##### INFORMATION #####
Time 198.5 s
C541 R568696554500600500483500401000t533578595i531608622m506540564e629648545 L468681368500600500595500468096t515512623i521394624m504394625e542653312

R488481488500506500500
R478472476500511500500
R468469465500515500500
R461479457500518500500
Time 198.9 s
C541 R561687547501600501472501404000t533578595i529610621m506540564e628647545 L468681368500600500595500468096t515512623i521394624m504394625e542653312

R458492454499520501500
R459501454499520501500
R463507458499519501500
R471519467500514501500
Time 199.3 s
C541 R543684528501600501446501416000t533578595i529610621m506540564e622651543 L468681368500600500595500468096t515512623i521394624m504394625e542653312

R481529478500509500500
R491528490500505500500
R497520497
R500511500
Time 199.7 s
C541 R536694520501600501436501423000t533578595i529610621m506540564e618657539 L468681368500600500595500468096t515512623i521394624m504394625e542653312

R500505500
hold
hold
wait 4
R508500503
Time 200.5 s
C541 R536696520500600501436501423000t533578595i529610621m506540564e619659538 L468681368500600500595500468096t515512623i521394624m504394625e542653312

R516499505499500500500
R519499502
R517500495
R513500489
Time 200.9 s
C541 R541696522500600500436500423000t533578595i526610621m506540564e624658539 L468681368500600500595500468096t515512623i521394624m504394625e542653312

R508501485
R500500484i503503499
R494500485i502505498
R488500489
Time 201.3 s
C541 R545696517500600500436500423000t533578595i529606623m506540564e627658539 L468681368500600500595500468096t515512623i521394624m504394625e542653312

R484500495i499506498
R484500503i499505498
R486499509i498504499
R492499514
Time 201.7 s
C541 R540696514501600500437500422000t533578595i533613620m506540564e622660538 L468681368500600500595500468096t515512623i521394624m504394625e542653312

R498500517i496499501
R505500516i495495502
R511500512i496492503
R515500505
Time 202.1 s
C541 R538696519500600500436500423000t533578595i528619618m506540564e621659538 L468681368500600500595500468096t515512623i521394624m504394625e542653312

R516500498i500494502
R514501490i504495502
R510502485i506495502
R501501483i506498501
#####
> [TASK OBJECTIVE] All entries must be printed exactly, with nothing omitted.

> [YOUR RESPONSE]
Time 198.5 s
C541 R568696554500600500483500401000t533578595i531608622m506540564e629648545 L468681368500600500595500468096t515512623i521394624m504394625e542653312

R488481488500506500500
R478472476500511500500
R468469465500515500500
R461479457500518500500
Time 198.9 s
C541 R561687547501600501472501404000t533578595i529610621m506540564e628647545 L468681368500600500595500468096t515512623i521394624m504394625e542653312

R458492454499520501500
R459501454499520501500
R463507458499519501500
R471519467500514501500
Time 199.3 s
C541 R543684528501600501446501416000t533578595i529610621m506540564e622651543 L468681368500600500595500468096t515512623i521394624m504394625e542653312

R481529478500509500500
R491528490500505500500
R497520497
R500511500
Time 199.7 s
C541 R536694520501600501436501423000t533578595i529610621m506540564e618657539 L468681368500600500595500468096t515512623i521394624m504394625e542653312

R500505500
hold
hold
wait 4
R508500503
Time 200.5 s
C541 R536696520500600501436501423000t533578595i529610621m506540564e619659538 L468681368500600500595500468096t515512623i521394624m504394625e542653312

R516499505499500500500
R519499502
R517500495
R513500489
Time 200.9 s
C541 R541696522500600500436500423000t533578595i526610621m506540564e624658539 L468681368500600500595500468096t515512623i521394624m504394625e542653312

R508501485
R500500484i503503499
R494500485i502505498
R488500489
Time 201.3 s
C541 R545696517500600500436500423000t533578595i529606623m506540564e627658539 L468681368500600500595500468096t515512623i521394624m504394625e542653312

R484500495i499506498
R484500503i499505498
R486499509i498504499
R492499514
Time 201.7 s
C541 R540696514501600500437500422000t533578595i533613620m506540564e622660538 L468681368500600500595500468096t515512623i521394624m504394625e542653312

R498500517i496499501
R505500516i495495502
R511500512i496492503
R515500505
Time 202.1 s
C541 R538696519500600500436500423000t533578595i528619618m506540564e621659538 L468681368500600500595500468096t515512623i521394624m504394625e542653312

R516500498i500494502
R514501490i504495502
R510502485i506495502
R501501483i506498501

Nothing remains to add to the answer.